2.2. Tourism-Specific QA Systems

Most existing work on tourism QA has focused on high-resource languages. Contractor et al. [ 4 ], for instance, developed large scale English dataset built from restaurant and hotel reviews, using retrievalbased methods for answer generation. Later studies expanded this direction to multilingual settings, examining the classification of tourism related content such as reviews and tweets in languages like French and Spanish [ 2 ]. Despite these advances, research on Hindi remains limited. In particular, generative QA for regional tourism has not been explored, highlighting the importance of culturally specific resources such as VATIKA [ 5 ].

2.3. Multilingual Pretrained Models for QA

Recent progress in transformer based multilingual pretraining has substantially advanced cross lingual QA. The mT5 model [ 17 ], for example, demonstrates strong results on benchmarks such as MLQA and TyDiQA, with its encoder decoder design supporting free form answer generation. Similarly, mBART50 [ 16 ] extends the BART framework to 50 languages and achieves state-of-the-art performance in both machine translation and cross lingual generation, making it a promising option for generative QA in low resource settings. Other models, including IndicBERT and XLM-R [ 3 ], have also been applied to extractive QA tasks; however, their limitations in generative fluency make them less suitable for conversational applications such as tourism assistance.
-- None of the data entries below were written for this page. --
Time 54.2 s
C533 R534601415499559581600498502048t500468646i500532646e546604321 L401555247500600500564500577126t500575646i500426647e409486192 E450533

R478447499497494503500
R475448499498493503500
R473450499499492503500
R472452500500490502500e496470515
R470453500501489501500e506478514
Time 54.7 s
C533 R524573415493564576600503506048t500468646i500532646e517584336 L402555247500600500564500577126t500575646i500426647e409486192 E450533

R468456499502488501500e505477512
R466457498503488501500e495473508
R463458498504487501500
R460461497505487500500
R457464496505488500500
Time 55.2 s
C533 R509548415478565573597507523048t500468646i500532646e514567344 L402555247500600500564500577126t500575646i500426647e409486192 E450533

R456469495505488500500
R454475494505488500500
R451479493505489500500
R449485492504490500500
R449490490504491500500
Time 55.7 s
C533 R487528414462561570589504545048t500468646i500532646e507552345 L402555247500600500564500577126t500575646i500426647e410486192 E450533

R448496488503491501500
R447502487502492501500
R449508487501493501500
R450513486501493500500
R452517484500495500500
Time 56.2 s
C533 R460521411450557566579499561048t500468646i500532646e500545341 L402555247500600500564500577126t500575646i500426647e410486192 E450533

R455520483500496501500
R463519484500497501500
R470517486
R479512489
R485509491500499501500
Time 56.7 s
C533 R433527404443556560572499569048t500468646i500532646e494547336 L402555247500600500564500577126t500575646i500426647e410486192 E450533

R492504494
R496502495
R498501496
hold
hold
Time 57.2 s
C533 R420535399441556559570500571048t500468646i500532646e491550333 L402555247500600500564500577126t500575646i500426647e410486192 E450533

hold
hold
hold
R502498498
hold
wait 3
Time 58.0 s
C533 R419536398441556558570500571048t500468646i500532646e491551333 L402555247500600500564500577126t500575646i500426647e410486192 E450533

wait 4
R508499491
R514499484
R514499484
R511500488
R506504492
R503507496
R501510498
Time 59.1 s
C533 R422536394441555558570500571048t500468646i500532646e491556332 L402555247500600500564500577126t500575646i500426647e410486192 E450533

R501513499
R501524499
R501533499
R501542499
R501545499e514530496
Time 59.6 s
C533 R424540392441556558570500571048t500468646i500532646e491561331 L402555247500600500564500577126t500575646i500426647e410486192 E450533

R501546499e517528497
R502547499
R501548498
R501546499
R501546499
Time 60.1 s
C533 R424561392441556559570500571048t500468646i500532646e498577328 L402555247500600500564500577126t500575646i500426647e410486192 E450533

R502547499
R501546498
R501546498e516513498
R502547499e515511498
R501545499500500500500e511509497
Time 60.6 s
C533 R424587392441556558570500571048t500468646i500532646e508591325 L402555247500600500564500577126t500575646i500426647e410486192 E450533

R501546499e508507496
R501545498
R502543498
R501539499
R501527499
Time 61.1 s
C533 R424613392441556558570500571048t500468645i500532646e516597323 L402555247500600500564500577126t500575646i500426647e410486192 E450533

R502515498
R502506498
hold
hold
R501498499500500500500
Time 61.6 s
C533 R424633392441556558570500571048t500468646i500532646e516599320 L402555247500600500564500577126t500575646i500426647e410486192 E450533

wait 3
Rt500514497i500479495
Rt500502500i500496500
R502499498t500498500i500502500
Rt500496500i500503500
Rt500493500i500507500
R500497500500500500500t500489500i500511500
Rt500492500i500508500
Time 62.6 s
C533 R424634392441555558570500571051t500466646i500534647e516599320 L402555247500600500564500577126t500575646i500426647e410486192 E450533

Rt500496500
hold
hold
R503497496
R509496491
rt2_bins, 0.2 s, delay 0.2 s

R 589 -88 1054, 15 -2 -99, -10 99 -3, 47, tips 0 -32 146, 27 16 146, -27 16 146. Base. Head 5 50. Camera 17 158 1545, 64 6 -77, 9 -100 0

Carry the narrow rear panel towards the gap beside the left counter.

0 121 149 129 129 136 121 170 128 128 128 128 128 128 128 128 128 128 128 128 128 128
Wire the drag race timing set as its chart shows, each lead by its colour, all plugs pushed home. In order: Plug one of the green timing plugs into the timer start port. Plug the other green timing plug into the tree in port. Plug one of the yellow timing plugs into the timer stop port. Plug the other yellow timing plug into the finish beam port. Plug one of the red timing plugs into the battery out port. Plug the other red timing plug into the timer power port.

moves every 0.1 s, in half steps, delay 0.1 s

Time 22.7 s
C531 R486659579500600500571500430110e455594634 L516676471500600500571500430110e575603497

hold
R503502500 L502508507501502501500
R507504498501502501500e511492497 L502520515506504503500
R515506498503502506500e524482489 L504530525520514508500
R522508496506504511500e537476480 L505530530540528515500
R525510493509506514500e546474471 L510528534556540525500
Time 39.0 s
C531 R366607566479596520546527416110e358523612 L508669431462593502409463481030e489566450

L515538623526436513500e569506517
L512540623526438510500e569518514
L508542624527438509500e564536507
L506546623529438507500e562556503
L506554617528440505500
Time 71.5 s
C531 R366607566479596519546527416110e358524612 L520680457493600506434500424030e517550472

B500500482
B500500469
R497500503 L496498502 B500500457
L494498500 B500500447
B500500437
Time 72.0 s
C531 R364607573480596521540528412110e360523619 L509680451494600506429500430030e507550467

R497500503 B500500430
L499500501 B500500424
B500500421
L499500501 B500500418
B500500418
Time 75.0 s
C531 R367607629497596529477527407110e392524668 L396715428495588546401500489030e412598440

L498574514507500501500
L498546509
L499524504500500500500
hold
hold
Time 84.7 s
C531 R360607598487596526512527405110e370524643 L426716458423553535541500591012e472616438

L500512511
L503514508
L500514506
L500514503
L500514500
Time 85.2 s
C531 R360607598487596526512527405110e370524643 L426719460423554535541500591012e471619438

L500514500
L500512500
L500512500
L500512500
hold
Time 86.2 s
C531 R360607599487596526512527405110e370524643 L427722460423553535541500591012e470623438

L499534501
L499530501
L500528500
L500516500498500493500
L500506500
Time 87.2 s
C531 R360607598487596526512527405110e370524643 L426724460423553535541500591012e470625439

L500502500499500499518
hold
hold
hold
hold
2.4. Positioning Our Work in the State of the Art

Based on the existing literature, three key gaps can be identified. First, there is no dedicated dataset for Hindi tourism specific QA. Second, generative QA in low-resource Indic languages has received little attention. Third, evaluations of multilingual encoder decoder models such as mT5 and mBART on culturally grounded datasets remain scarce. Our study addresses these gaps by benchmarking mT5-small and mBART-50 on VATIKA, a domain-specific Hindi MRC dataset for tourism in Varanasi. Empirical results indicate that models fine-tuned on VATIKA outperform prior Indic baselines such as IndicBERT and XLM-R in QA-F1, thereby setting a new state of the art for Hindi generative QA [ 8, 15 ].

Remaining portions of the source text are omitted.